Most new products fail at meta, because they become a "priority", throw thousands of engineers at the problem and get bogged down in managing a massive oversubscription of engineers to useful work ratio.
Threads happened because a few people managed to convince each other to take a risk and build a instagram/mastodon chimera. They managed to show enough progress to continue without getting fucked in the performance review, but not enough for an exec to get excited about building an empire around it.
It might not all be open-source, and they are doing it with an expectation of long-term profit, but they are earnestly pushing the horizons (pun intended) of the field and taking-on lots of risk for everyone else.
It's undeniable now that they are a serious and innovative engineering organization, while Google is rapidly loosing that reputation.
I'm kind of split about this. Yes, Facebook done a lot of great Open Source in the past, and I'm sure they'll do more great Open Source in the future.
But it's really hard to see them in a positive light when they keep misleading people about Llama, and publish blog posts that say how important Open Source is etc etc, then refuse to actually release Llama as Open Source, refuse to elaborate on why they see it as Open Source while no one else does it and refuse to take a step back and understand how the FOSS community feels when they actively mislead people like this.
The weights are the "preferred form of the work for making modifications to it", to quote the GPL. The rest is just the infrastructure used to produce the work.
Where "open source" is misleading with Llama is that it's restricted to companies under a certain size and has restrictions for what you can and can't do with it. That kind of restriction undermines the freedoms promised by the phrase "open source", and it's concerning to me that people have gotten so fixating on weights vs data when there's a big gap in the freedoms offered on the weights.
I think the Copilot-equivalent tools alone would make it quickly pay itself off in productivity gains. Research summaries, PDF extraction, and OCR would add more to that.
Zuckerberg is just following the Bezos strategy of someone else’s margin being his opportunity. This open source move is predatory.
I disagree with this, if you want to actually have a fundamental impact on the model, the real work and innovation goes into how the training is done, and the architecture of the model. That's the "source", and what Meta et al is currently trying to protect and keep private.

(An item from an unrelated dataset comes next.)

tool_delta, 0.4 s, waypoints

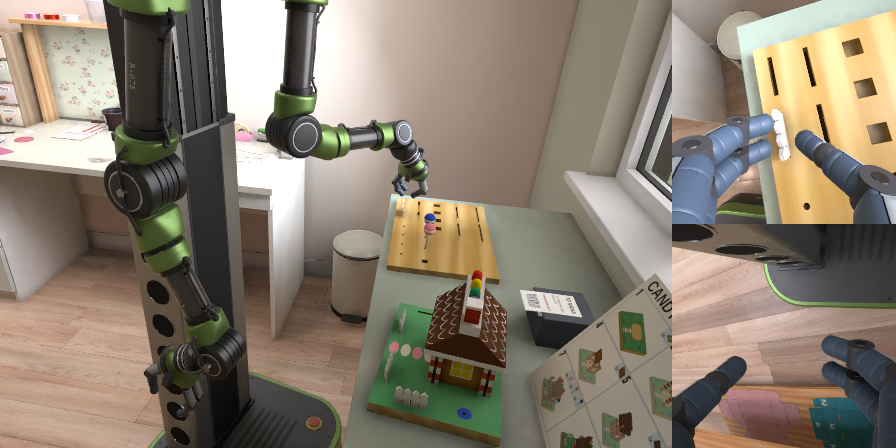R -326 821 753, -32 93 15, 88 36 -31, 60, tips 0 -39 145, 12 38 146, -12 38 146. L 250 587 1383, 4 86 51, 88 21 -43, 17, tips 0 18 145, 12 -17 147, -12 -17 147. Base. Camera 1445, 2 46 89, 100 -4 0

Guess why they're so adamant at keeping the training code secret?
Besides that, I agree wholeheartedly with you :)
From my understanding this comes from a feud with EU privacy law because Facebook wants to train models on EU users data, but GDPR makes that complicated (see their letter at euneedsai.com). So they made this license change to "punish" the EU.
As far as I know, no one does that (https://ollama.com as an example of a platform that breaks Llama's terms and conditions) and Meta isn't enforcing it. But who knows, they might do so in the future.
Not sure how any sane person can claim Llama is Open Source after realizing these things.